I identified myself to the custody sergeant and enquired about Julian Reed.
‘He’s providing a second breath test at the moment, sir,’ said the sergeant. ‘I’ve no doubt it’ll be positive. According to the arresting officers, he was slightly more than twice over the legal limit when they breathalysed him at the roadside.’
‘Julian Reed is a strong suspect for a murder that I’m investigating, Skip,’ I said, ‘and I should like him to be kept in custody until he’s sober enough to be interviewed.’
‘I presume there’s sufficient evidence to support the allegation, sir.’ The custody sergeant was only doing his job; in normal circumstances the responsibility for deciding whether a prisoner should be admitted to bail rested with him. Nevertheless, I could overrule him if I thought that detention was warranted.
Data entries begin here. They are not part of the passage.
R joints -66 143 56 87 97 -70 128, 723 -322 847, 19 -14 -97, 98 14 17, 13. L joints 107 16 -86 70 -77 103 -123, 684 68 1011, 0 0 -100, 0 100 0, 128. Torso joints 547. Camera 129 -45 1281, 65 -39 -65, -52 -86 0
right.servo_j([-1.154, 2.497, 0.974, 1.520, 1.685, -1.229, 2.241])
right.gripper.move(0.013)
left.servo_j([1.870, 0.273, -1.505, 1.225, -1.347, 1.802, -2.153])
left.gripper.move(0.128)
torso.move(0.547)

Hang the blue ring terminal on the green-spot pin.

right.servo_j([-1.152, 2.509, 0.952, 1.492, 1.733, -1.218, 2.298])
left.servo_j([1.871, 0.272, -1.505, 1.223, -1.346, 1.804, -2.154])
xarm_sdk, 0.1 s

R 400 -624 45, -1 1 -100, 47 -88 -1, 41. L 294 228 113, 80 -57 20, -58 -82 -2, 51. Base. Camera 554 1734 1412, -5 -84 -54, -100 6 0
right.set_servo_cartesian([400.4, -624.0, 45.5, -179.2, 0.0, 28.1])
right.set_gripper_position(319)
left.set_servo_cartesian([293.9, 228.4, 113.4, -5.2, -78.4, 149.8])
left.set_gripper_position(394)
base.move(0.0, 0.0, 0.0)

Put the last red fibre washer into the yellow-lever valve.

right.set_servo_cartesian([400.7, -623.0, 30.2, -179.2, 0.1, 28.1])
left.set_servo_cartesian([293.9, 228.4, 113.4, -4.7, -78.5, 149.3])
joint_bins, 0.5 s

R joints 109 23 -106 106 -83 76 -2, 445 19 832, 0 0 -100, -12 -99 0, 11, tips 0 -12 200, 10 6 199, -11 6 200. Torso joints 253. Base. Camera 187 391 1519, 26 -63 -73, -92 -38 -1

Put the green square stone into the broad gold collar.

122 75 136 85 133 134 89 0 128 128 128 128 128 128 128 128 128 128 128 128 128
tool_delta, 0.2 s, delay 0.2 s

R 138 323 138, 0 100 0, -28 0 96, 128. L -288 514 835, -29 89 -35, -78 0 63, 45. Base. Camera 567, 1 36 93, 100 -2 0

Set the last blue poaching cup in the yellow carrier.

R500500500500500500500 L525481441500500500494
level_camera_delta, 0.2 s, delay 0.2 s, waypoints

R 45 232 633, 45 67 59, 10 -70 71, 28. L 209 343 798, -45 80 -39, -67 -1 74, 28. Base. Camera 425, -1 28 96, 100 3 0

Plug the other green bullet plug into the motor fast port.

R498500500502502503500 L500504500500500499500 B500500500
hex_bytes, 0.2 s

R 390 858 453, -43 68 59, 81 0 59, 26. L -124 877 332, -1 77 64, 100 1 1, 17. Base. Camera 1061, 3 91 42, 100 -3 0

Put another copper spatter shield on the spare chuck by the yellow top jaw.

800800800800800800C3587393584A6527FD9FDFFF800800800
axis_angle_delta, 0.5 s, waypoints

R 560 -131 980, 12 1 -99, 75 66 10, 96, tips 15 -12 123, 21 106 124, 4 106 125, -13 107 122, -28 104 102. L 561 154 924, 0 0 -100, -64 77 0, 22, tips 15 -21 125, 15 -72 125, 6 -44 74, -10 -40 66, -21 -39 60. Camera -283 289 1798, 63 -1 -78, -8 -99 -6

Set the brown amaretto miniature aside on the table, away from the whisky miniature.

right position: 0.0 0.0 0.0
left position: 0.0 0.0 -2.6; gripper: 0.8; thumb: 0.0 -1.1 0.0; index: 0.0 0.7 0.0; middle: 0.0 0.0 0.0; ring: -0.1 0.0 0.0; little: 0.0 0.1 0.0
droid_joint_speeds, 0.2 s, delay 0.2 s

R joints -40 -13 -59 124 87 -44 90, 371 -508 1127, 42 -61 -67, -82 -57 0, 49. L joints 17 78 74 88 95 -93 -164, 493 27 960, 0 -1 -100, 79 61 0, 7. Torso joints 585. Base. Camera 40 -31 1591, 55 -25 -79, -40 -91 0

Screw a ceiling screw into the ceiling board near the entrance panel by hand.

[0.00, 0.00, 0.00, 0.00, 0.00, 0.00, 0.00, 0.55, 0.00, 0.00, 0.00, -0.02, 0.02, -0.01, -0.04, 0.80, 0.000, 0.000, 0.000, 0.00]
‘There is,’ I said, ‘substantial fingerprint and forensi
c evidence.’ I thought it better not to mention that Reed had furnished an alibi which, on the face of it, appeared to place him at a swingers’ party in Dorking at the time of Sharon Gregory’s murder. But I still had reservations about that.
‘Right, sir. In any case, he’ll have to be detained until he’s sober enough to be released.’ The sergeant paused as a traffic officer entered the custody suite. ‘Got a result?’ he asked him.
‘The lowest reading was eighty micrograms, Skip. Just over twice the limit.’
‘That settles it, sir,’ said the custody sergeant, turning back to me. ‘We’ll have to keep him in custody for at least eight hours before he can safely be released.’
All of which was a confounded nuisance. If I were to interrogate a man with that amount of alcohol in his system, anything he said would undoubtedly be challenged by his solicitor, to say nothing of defence counsel. If we ever got to court on a murder charge, that is. Given that I accepted the custody sergeant’s prediction, which I was bound to do, it would be at least eleven o’clock this evening before we could speak to him. And as the Police and Criminal Evidence Act stipulated that a prisoner must be afforded rest, usually at night, we would be unable to talk to him before tomorrow.
‘We’ll be back in the morning, Skip,’ I said. ‘In the meantime, I’d like to have a look at his car.’
‘No problem, sir. It’s in the yard. I’ll get a PC to show you the way. Incidentally, a couple of forensic examiners are out there already. They said they were meeting you here.’
Linda Mitchell and an assistant were waiting for us as Dave and I walked out to the station yard.
For a moment or two, Dave stood in open-mouthed admiration of Julian Reed’s silver-grey C-Class Mercedes.
‘That is some car, guv,’ said Dave. ‘It must’ve set him back at least thirty-five grand, possibly more. And presumably Mrs Reed paid for it.’
‘She didn’t,’ I said. ‘According to Charlie Flynn’s sources, she’s not worth a bean.’
‘All right for me to take a look inside, Mr Brock?’ asked Linda, donning a pair of latex gloves.